Long-term rituximab lowers NMOSD relapse risk, eases disability
Study participants received lower doses than usually given
Treatment with rituximab significantly reduces the risk of relapse and lessens disability in neuromyelitis optica spectrum disorder (NMOSD) patients with antibodies against aquaporin-4 (AQP4), according to a long-term, retrospective Australian study.
Most of the analyzed patients received an initial infusion of rituximab at 1,000 mg, given as two separate 500 mg infusions two weeks apart, followed by single 500 mg doses, which is “lower than the doses most commonly reported in the literature,” the researchers wrote.
The findings support the efficacy of rituximab in NMOSD, but also highlight the need for further studies to determine the treatment’s optimal dosing in this patient population, the researchers noted.
The study, “Long-term efficacy and safety of rituximab in the treatment of neuromyelitis Optica Spectrum disorder,” was published in the Multiple Sclerosis Journal – Experimental, Translational and Clinical.
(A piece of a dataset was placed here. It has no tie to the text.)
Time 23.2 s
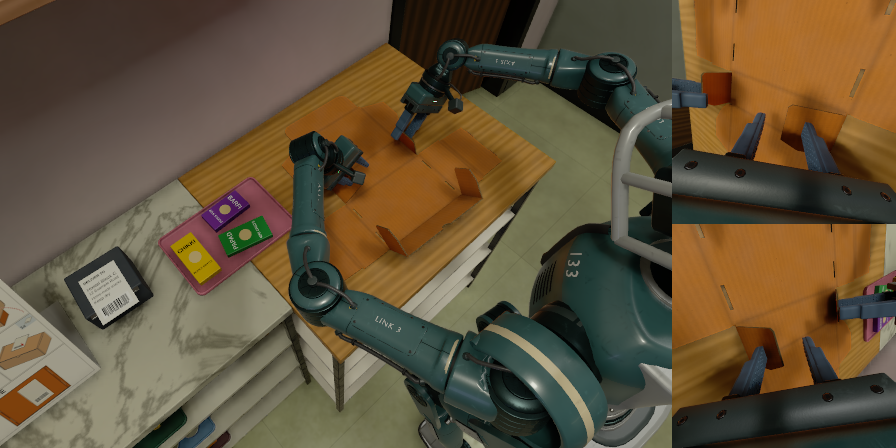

NMOSD occurs when the immune system mistakenly attacks healthy cells of the central nervous system, which consists of the brain and spinal cord. This leads to damaging inflammation in the spinal cord and optic nerves, which relay signals between the eyes and the brain. Left untreated, the inflammation can make symptoms suddenly worsen, or relapse. Each relapse causes new damage that accumulates over time, sometimes leading to paralysis and vision loss.
Cancer treatment being studied in NMOSD
Most NMOSD cases are associated with self-reactive antibodies against AQP4, a protein found at the surface of neuron-supporting cells.
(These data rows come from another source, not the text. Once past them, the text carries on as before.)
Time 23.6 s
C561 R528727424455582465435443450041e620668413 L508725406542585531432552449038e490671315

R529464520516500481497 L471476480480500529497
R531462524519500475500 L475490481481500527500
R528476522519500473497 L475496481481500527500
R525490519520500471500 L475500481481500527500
Rituximab (sold as Rituxan, among others) is an antibody-based therapy developed for certain blood cancers that works by promoting the death of antibody-producing immune B-cells. Given as an into-the-vein, or intravenous, infusion, it is commonly used off label in NMOSD. Data from small studies have supported its ability to prevent relapses, even in racially diverse populations, and ease disability in NMOSD.
However, data from large, controlled clinical trials are lacking, and the optimal dosing of rituximab in NMOSD remains unclear.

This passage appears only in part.